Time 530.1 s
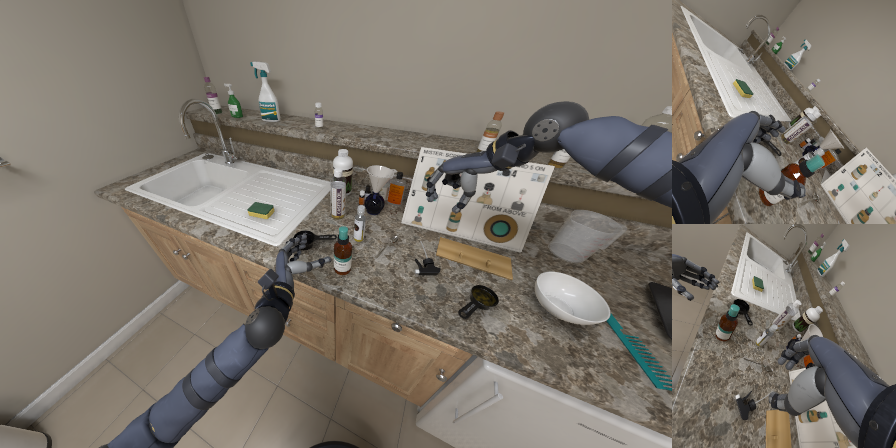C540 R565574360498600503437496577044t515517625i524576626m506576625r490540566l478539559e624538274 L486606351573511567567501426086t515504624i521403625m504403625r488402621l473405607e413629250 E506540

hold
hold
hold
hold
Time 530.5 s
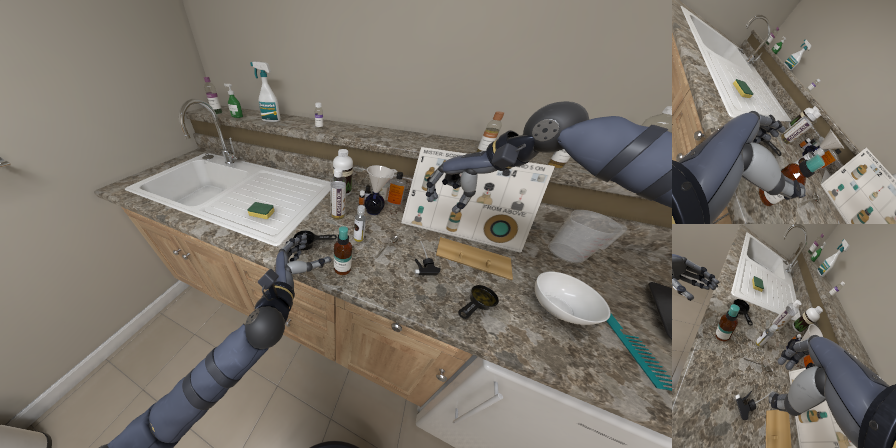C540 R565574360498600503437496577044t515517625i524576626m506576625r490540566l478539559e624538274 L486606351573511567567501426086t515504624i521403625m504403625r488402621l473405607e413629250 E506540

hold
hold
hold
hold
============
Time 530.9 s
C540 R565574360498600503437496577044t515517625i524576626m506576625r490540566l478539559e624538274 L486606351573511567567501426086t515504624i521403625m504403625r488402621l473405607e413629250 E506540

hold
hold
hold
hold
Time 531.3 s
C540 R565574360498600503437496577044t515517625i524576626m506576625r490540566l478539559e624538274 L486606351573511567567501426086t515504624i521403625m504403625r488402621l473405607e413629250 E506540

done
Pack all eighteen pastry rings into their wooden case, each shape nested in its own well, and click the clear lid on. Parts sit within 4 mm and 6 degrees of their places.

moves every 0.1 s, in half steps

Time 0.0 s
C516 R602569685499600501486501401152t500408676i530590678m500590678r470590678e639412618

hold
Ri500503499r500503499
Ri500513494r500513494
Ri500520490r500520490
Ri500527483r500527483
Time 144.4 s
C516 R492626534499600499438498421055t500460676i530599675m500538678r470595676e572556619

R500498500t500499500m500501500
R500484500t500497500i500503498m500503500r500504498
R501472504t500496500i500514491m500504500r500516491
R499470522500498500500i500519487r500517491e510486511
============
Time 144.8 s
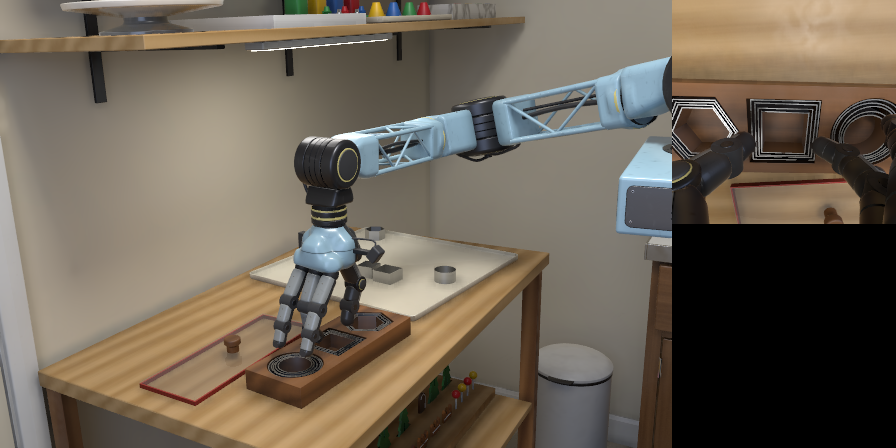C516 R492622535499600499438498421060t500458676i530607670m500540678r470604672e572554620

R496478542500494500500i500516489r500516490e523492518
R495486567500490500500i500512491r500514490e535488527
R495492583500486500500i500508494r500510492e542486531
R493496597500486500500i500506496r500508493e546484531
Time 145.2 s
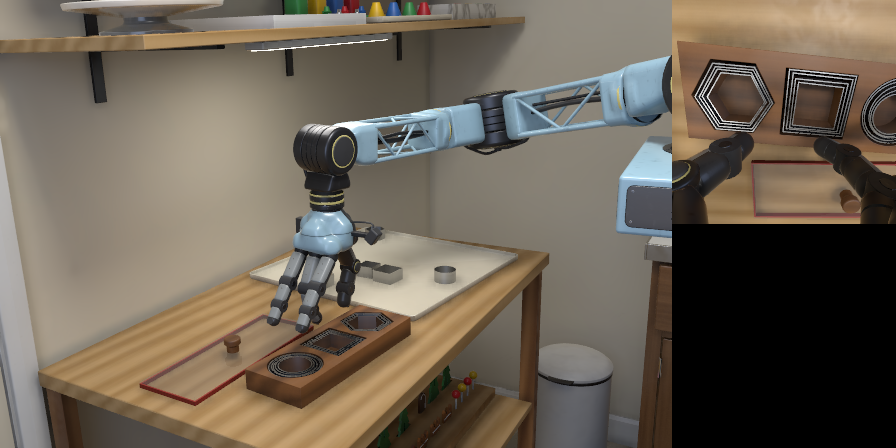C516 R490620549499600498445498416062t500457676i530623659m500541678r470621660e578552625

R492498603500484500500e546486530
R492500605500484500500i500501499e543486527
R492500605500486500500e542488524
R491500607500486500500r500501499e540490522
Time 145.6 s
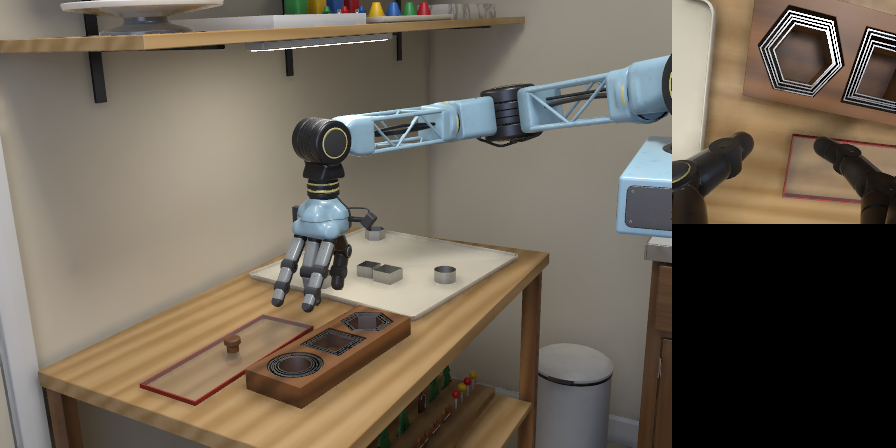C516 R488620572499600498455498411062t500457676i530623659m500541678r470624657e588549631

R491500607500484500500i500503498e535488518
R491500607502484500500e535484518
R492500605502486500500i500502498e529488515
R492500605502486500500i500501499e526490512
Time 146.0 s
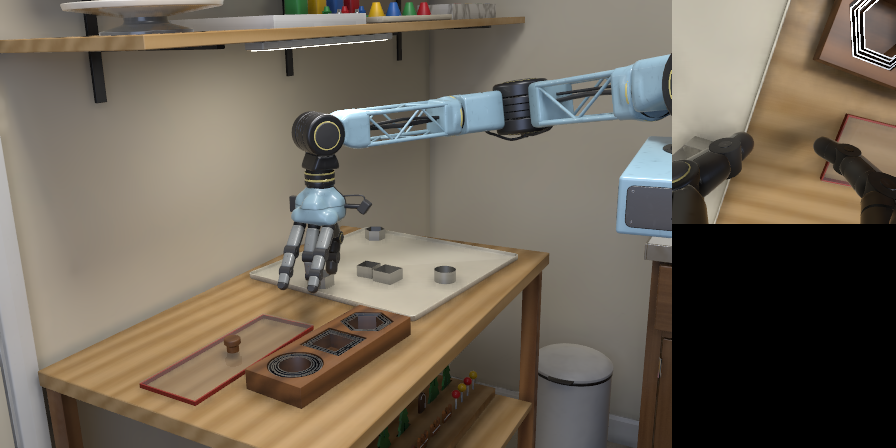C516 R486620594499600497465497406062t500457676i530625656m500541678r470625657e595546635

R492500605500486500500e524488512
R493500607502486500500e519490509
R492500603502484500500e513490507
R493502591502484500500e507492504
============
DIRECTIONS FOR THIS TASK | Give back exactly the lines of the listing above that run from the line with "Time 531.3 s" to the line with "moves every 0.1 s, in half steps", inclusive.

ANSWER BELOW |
Time 531.3 s
C540 R565574360498600503437496577044t515517625i524576626m506576625r490540566l478539559e624538274 L486606351573511567567501426086t515504624i521403625m504403625r488402621l473405607e413629250 E506540

done
Pack all eighteen pastry rings into their wooden case, each shape nested in its own well, and click the clear lid on. Parts sit within 4 mm and 6 degrees of their places.

moves every 0.1 s, in half steps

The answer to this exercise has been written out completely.